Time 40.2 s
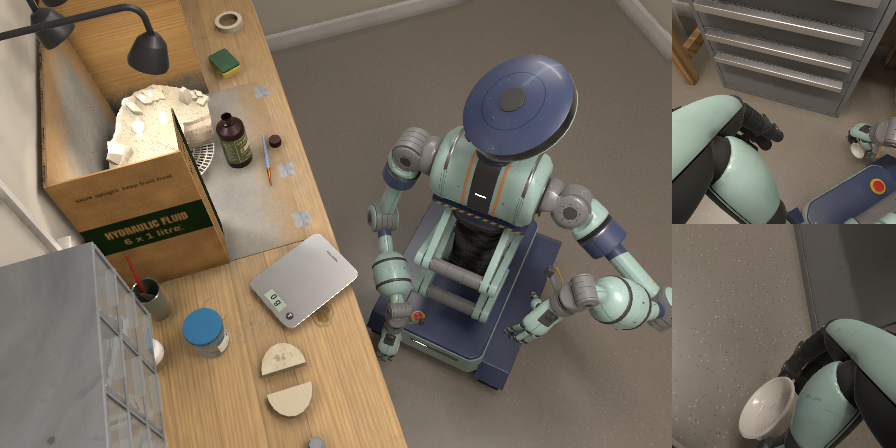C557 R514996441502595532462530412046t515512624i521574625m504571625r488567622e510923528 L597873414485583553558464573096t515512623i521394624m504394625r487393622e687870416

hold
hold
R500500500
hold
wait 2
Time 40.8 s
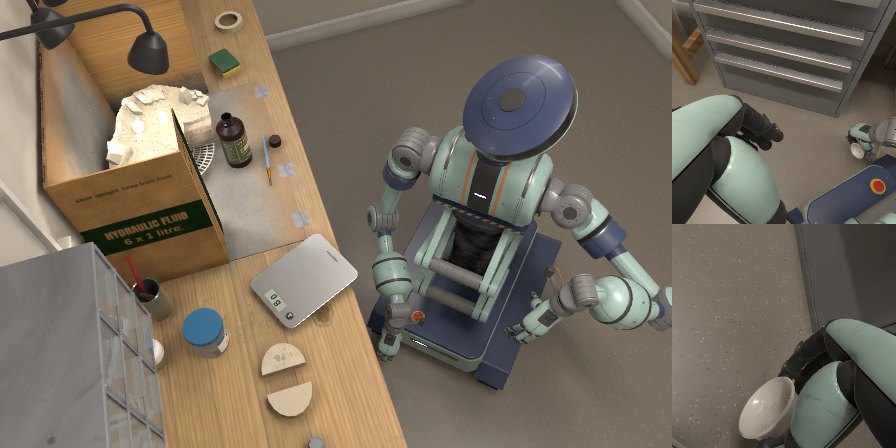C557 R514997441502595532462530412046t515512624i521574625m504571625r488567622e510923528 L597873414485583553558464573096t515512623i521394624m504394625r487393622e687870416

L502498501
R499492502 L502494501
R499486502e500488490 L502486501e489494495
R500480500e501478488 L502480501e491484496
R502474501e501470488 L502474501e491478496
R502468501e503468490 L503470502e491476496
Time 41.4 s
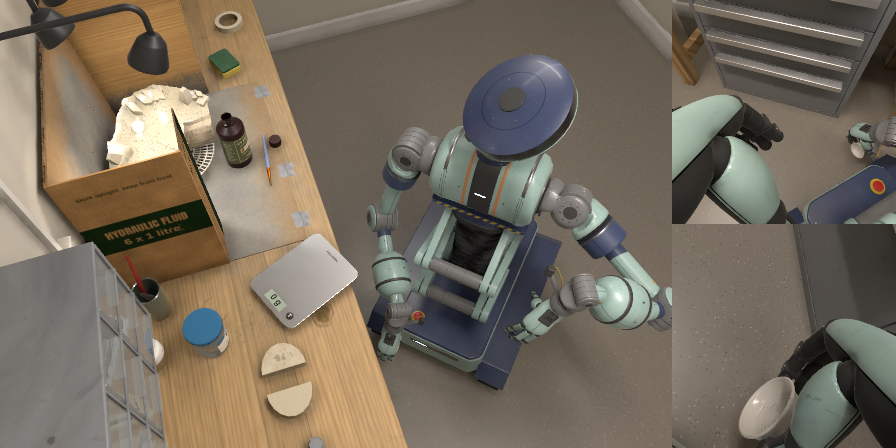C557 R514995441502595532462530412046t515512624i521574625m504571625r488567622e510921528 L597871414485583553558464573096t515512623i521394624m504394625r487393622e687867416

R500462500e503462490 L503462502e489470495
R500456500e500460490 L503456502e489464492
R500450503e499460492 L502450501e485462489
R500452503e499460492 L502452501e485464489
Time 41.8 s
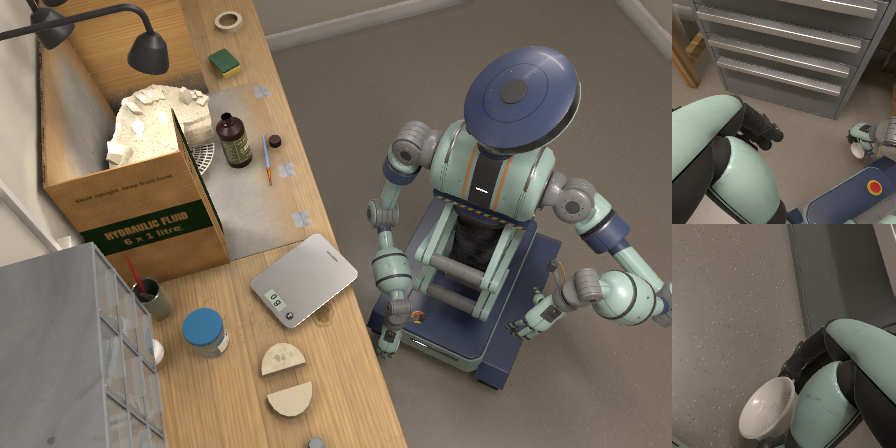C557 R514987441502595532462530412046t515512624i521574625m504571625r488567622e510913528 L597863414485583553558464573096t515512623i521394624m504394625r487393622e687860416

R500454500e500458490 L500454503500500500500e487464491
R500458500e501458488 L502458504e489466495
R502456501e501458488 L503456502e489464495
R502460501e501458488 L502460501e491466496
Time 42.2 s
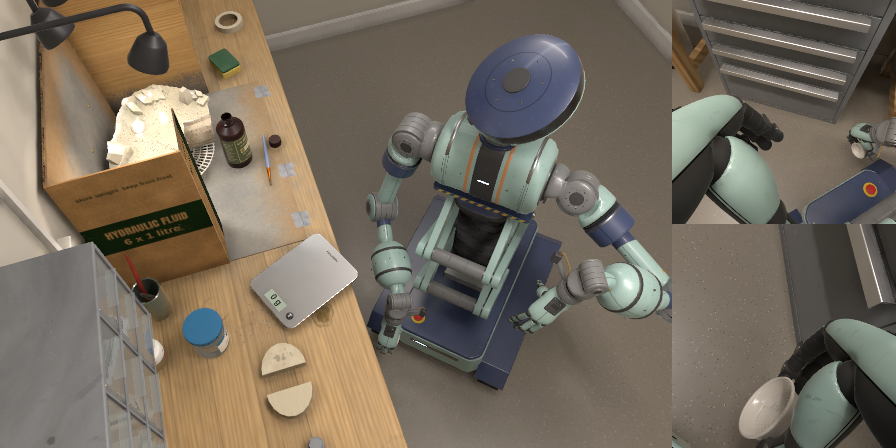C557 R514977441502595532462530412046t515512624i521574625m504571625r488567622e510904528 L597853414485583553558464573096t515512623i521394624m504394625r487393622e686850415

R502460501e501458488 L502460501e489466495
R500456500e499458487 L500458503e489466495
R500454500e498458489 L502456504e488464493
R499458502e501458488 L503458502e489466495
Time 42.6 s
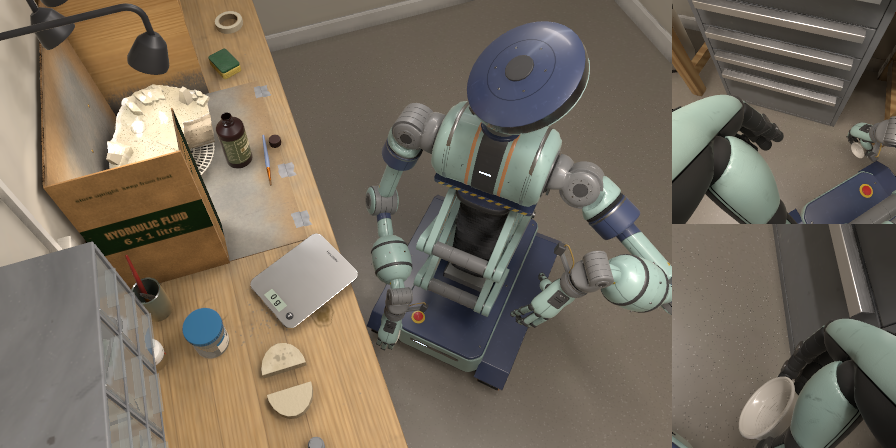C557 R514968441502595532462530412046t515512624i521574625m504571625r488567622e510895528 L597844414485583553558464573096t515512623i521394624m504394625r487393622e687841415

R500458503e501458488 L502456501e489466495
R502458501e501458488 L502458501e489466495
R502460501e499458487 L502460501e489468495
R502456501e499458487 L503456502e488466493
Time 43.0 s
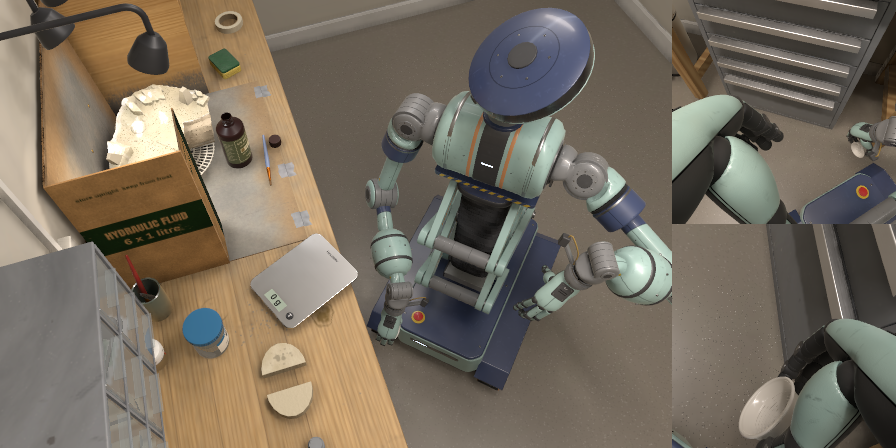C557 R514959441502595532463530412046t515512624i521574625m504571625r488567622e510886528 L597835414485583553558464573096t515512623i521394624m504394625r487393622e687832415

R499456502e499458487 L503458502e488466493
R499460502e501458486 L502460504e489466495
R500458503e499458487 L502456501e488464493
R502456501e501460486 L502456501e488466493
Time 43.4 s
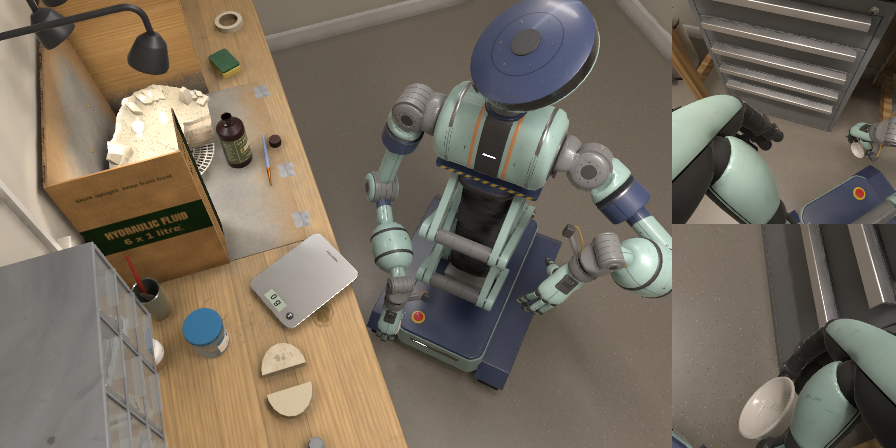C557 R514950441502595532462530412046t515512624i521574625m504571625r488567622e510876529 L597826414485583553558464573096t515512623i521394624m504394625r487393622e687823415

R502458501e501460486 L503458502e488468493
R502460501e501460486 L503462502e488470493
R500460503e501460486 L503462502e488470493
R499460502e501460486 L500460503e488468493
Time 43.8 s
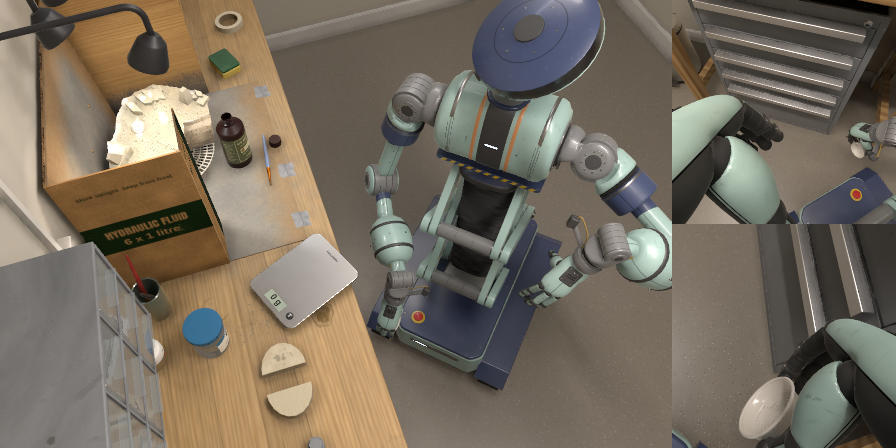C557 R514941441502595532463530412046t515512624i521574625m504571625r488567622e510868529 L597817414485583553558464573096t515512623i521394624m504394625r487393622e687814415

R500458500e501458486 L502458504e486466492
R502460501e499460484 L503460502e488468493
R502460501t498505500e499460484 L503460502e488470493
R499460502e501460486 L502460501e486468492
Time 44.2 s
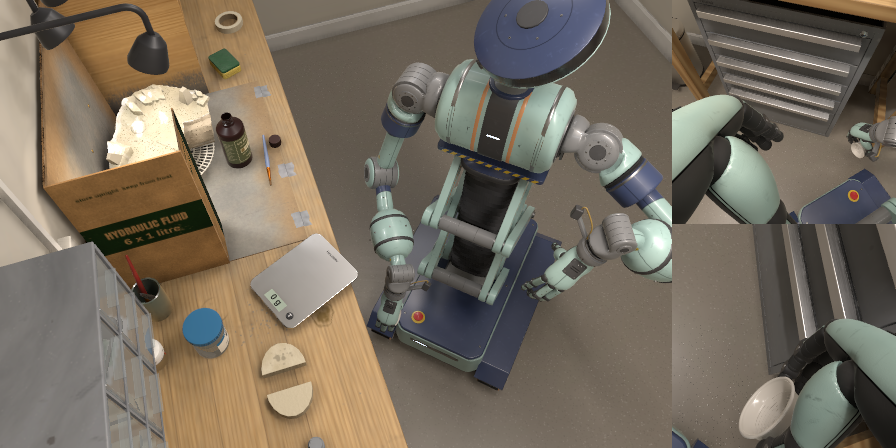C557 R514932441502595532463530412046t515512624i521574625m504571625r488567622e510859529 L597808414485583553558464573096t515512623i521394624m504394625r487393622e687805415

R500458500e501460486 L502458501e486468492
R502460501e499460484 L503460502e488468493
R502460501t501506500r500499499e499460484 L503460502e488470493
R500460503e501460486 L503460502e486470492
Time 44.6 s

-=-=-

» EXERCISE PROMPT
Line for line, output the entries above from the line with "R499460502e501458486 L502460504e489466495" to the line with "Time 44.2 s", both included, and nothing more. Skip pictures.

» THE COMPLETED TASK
R499460502e501458486 L502460504e489466495
R500458503e499458487 L502456501e488464493
R502456501e501460486 L502456501e488466493
Time 43.4 s
C557 R514950441502595532462530412046t515512624i521574625m504571625r488567622e510876529 L597826414485583553558464573096t515512623i521394624m504394625r487393622e687823415

R502458501e501460486 L503458502e488468493
R502460501e501460486 L503462502e488470493
R500460503e501460486 L503462502e488470493
R499460502e501460486 L500460503e488468493
Time 43.8 s
C557 R514941441502595532463530412046t515512624i521574625m504571625r488567622e510868529 L597817414485583553558464573096t515512623i521394624m504394625r487393622e687814415

R500458500e501458486 L502458504e486466492
R502460501e499460484 L503460502e488468493
R502460501t498505500e499460484 L503460502e488470493
R499460502e501460486 L502460501e486468492
Time 44.2 s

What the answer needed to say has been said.